Adewale Adeoye’s case seems to be the more pathetic as his injuries sustained seems a bit more serious than the others. He is immobilised on his bed with braces on his waist. His bed spread was drenched in his blood and he was continuously writhing in pain. It was very difficult to get him to talk as he was undergoing treatment. However, he was able to mutter a few words.

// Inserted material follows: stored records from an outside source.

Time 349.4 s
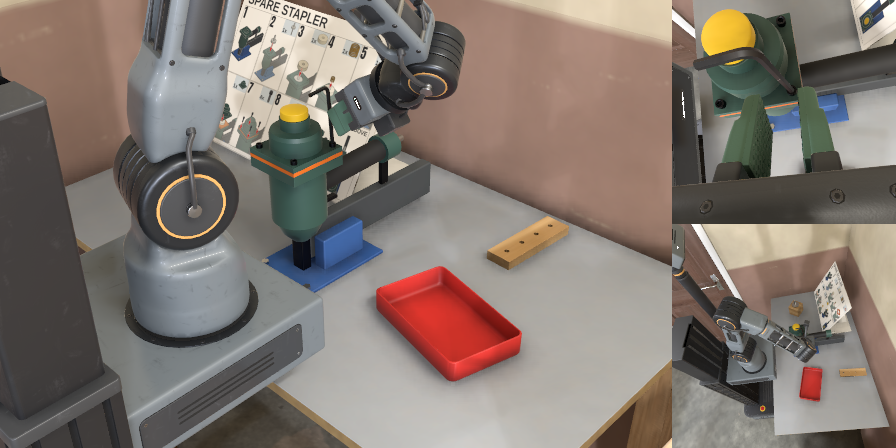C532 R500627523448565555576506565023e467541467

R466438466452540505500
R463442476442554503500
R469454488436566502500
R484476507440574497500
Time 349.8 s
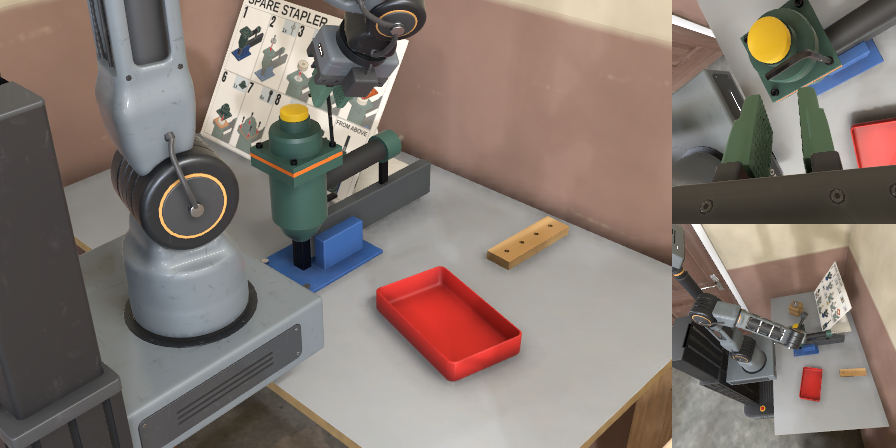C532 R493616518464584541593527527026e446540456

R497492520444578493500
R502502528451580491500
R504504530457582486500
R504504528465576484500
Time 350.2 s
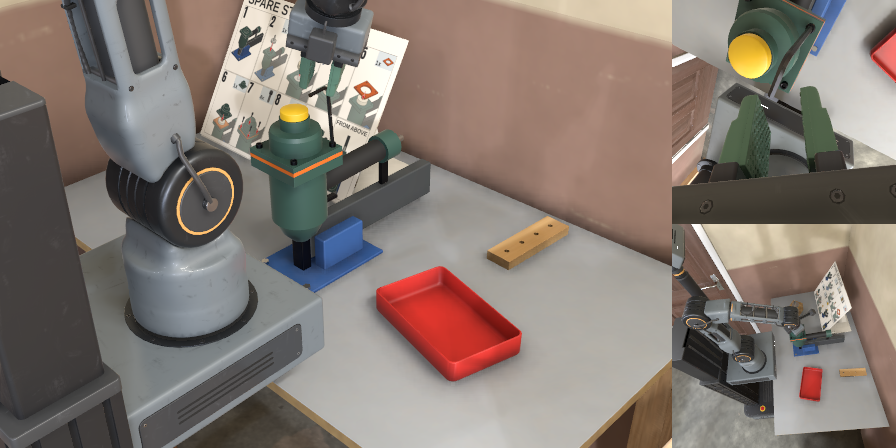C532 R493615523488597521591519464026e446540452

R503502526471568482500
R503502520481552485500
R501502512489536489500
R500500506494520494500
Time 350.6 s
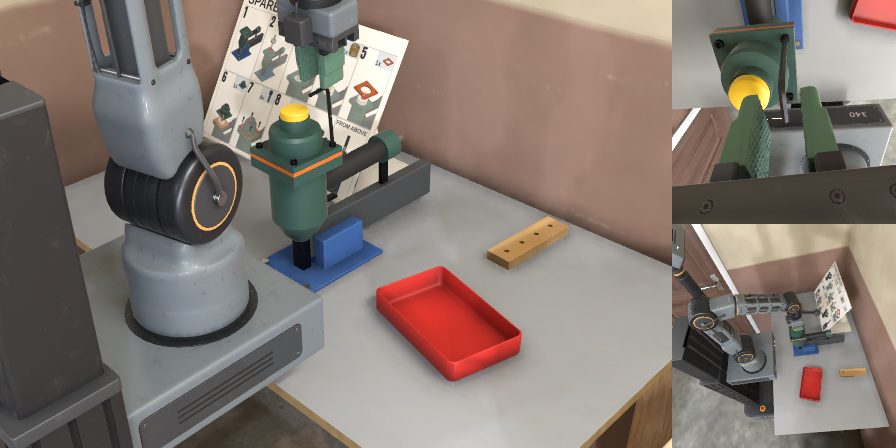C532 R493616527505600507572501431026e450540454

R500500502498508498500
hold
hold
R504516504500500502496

“It is a real pity that those who serve the nation get nothing in return for their labours. Every day you hear stories about people who say they called the police in times of distress and no one responded. Is this what you get? You won’t imagine that no one has come to assist except family members, friends and well wishers. As at today, my bill has risen to over N140,000. I have children in both primary and secondary school and my wife is here taking care of me. In the next few days, I would be in for another round of surgeries. So you now can imagine the extent of my misery. I am only very grateful to the nurses and doctors here at the military hospital who accepted to take us when others were saying no.

 They have been so kind. My only wish is that President Obasanjo helps us out of this mess. We are dying by  instalments and no one seems to care. We seem to have been abandoned to our fate even while we were on active duty in service of our dear nation . The president should use this as a point of contact to look into the cases of others in the same situation like us. Since this incident, I have been lying down like this without movement and it is not easy. Considering the amount of blood I have lost, it is only the Almighty God that has kept me alive.